Journal Articles

Click on the following links. Please note these will open in a new window.

Journal Article 1: Dal-Re, R. (2011). Worldwide behavioral research on major global causes of mortality. Health Education & Behavior, 38, 433–440.

Abstract: Researchers willing to publish their interventional studies’ results must register their studies before starting enrollment. This study aimed to describe all “open” (i.e., recruiting or not yet recruiting) behavioral studies in 16 of 20 top worldwide leading causes of death. Method. Search on Clinicaltrials.gov database (March 2010). Results. Of 204 studies, 66% accounted for the following diseases: diabetes (26%), colon and rectum cancers (16%), cerebrovascular diseases (14%), and HIV/AIDS (11%). Less than 3% were on tuberculosis, stomach cancer, cirrhosis of the liver, and lower respiratory infections combined; no study was open on malaria, nephrosis and nephritis, and diarrheal diseases. A total of 81% of the studies were interventional, and 19% were observational. Fifty-nine percent were conducted in the United States. A total of 79%, 35%, and 5% were sponsored by universities, U.S. federal agencies, and industry, respectively. Twenty-one percent of studies were cofunded. A typical interventional study had a two-arm prospective parallel design, lasting approximately 3 years and involving 100 to 400 subjects. Conclusions. Increasing the number of trials and participating countries (including developing ones) is necessary to make available behavioral interventions in different settings in the future.

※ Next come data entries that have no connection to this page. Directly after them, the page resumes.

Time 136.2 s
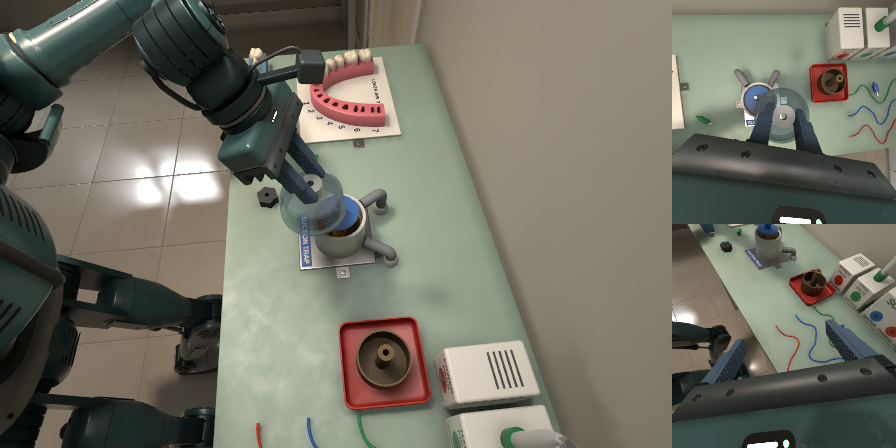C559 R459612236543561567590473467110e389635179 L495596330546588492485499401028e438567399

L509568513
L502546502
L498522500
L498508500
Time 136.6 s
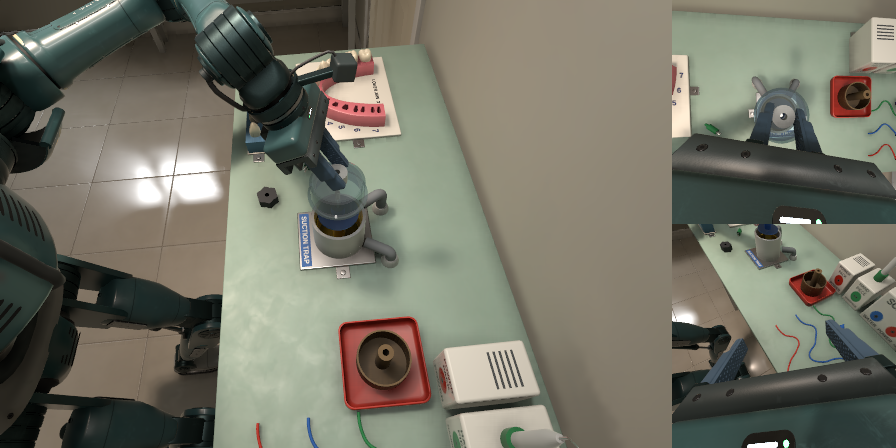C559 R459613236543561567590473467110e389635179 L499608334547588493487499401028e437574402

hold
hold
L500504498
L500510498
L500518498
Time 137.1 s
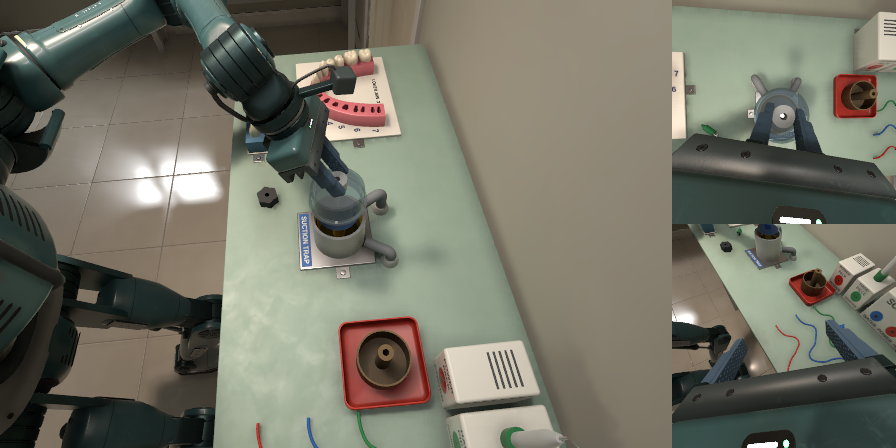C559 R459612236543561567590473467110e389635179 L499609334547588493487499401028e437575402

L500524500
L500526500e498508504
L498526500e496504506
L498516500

Journal Article 2: Krieger, N., Chen, J., Kosheleva, A., & Waterman, P. (2012). Not just smoking and high-tech medicine: Socioeconomic inequities in U.S. mortality rates, overall and by race/ethnicity, 1960-2006. International Journal of Health Services, 42, 293–322.

Abstract: Recent research on the post-1980 widening of U.S. socioeconomic inequalities in mortality has emphasized the contribution of smoking and high-tech medicine, with some studies treating the growing inequalities as effectively inevitable. No studies, however, have analyzed long-term trends in U.S. mortality rates and inequities unrelated to smoking or due to lack of basic medical care, even as a handful have shown that U.S. socioeconomic inequalities in overall mortality shrank between the mid-1960s and 1980. The authors accordingly analyzed U.S. mortality data for 1960–2006, stratified by county income quintile and race/ethnicity, for mortality unrelated to smoking and preventable by 1960s’ standards of medical care. Key findings are that relative and absolute socioeconomic inequalities in U.S. mortality unrelated to smoking and preventable by 1960s’ medical care standards shrank between the 1960s and 1980 and then increased and stagnated, with absolute rates on a par with several leading causes of death, and with the burden greatest for U.S. populations of color. None of these findings can be attributed to trends in smoking-related deaths and access to high-tech medicine, and they also demonstrate that socioeconomic inequities in mortality can shrink and need not inevitably rise.